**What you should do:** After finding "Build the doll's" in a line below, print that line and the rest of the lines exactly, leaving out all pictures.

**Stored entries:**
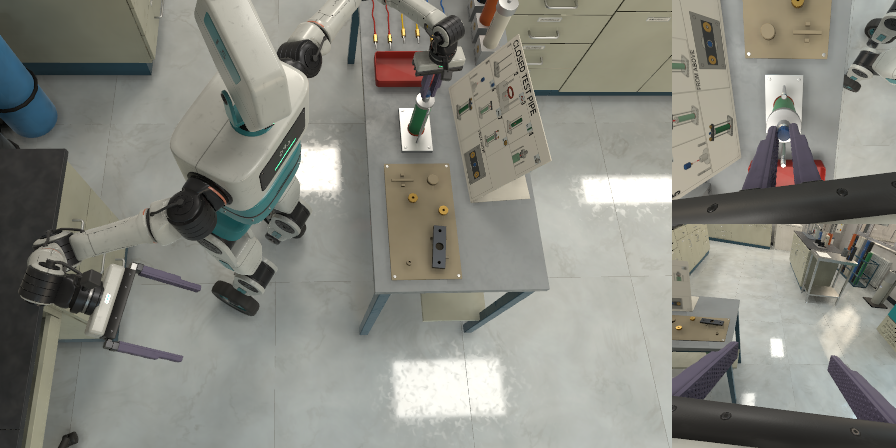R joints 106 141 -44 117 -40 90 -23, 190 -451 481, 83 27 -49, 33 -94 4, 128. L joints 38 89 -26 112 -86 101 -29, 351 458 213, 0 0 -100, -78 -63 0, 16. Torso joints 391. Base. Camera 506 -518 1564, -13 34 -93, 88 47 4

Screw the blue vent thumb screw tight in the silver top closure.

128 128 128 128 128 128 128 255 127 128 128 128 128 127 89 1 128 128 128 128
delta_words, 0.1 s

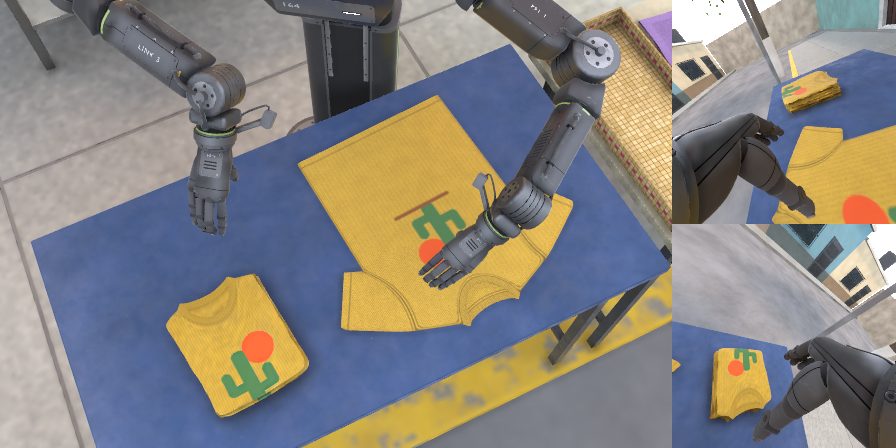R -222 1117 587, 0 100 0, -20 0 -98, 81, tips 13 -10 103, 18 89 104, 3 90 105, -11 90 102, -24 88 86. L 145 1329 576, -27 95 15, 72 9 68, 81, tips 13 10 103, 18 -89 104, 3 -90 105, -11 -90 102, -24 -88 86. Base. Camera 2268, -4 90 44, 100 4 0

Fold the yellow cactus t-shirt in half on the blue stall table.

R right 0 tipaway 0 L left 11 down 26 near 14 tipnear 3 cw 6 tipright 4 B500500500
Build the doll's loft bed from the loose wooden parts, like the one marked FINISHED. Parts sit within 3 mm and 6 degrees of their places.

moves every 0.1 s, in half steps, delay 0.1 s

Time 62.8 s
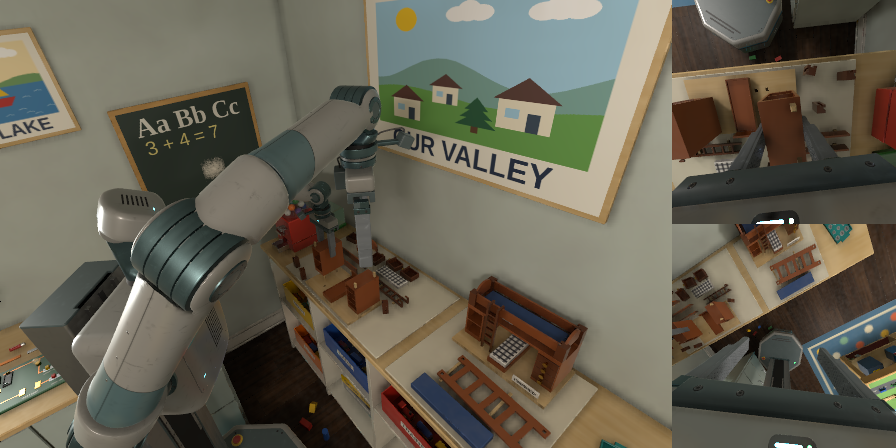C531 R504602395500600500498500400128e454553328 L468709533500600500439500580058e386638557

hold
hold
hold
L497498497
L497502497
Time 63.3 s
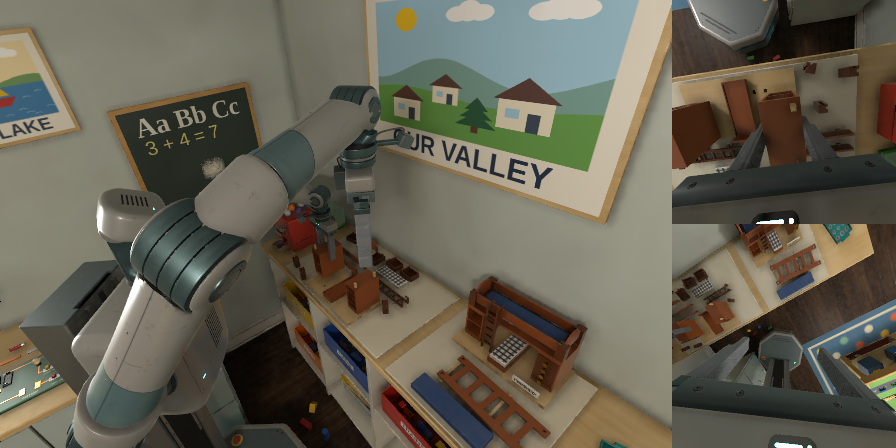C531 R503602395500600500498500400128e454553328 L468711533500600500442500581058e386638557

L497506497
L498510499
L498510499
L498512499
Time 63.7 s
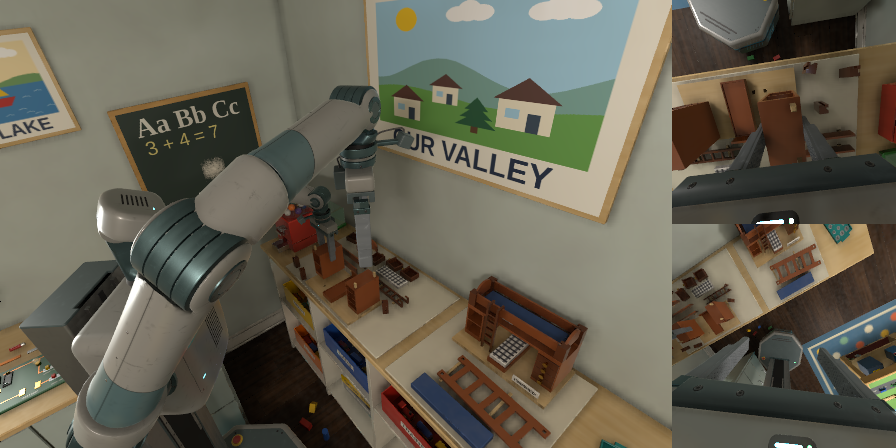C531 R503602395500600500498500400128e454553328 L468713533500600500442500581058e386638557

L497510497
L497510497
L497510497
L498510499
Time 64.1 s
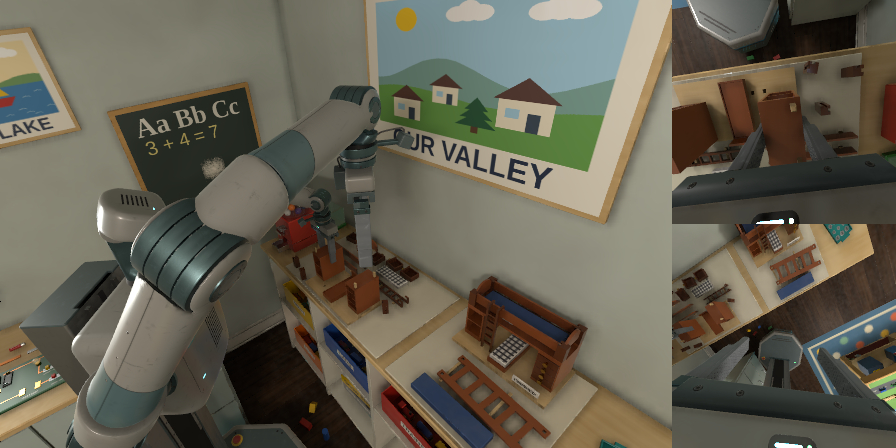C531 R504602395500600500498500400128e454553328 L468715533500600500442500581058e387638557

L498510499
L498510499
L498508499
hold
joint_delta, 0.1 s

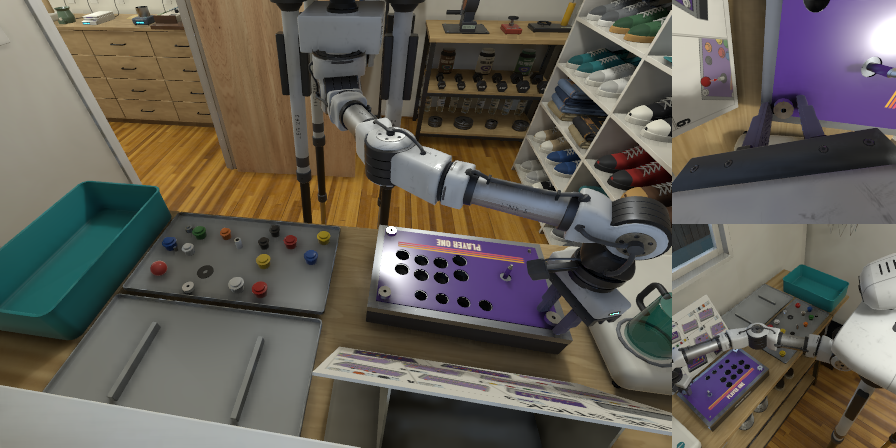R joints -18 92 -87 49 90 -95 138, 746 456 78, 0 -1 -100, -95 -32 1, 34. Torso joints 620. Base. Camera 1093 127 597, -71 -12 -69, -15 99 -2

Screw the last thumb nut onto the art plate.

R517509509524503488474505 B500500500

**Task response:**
Build the doll's loft bed from the loose wooden parts, like the one marked FINISHED. Parts sit within 3 mm and 6 degrees of their places.

moves every 0.1 s, in half steps, delay 0.1 s

Time 62.8 s
C531 R504602395500600500498500400128e454553328 L468709533500600500439500580058e386638557

hold
hold
hold
L497498497
L497502497
Time 63.3 s
C531 R503602395500600500498500400128e454553328 L468711533500600500442500581058e386638557

L497506497
L498510499
L498510499
L498512499
Time 63.7 s
C531 R503602395500600500498500400128e454553328 L468713533500600500442500581058e386638557

L497510497
L497510497
L497510497
L498510499
Time 64.1 s
C531 R504602395500600500498500400128e454553328 L468715533500600500442500581058e387638557

L498510499
L498510499
L498508499
hold
joint_delta, 0.1 s

R joints -18 92 -87 49 90 -95 138, 746 456 78, 0 -1 -100, -95 -32 1, 34. Torso joints 620. Base. Camera 1093 127 597, -71 -12 -69, -15 99 -2

Screw the last thumb nut onto the art plate.

R517509509524503488474505 B500500500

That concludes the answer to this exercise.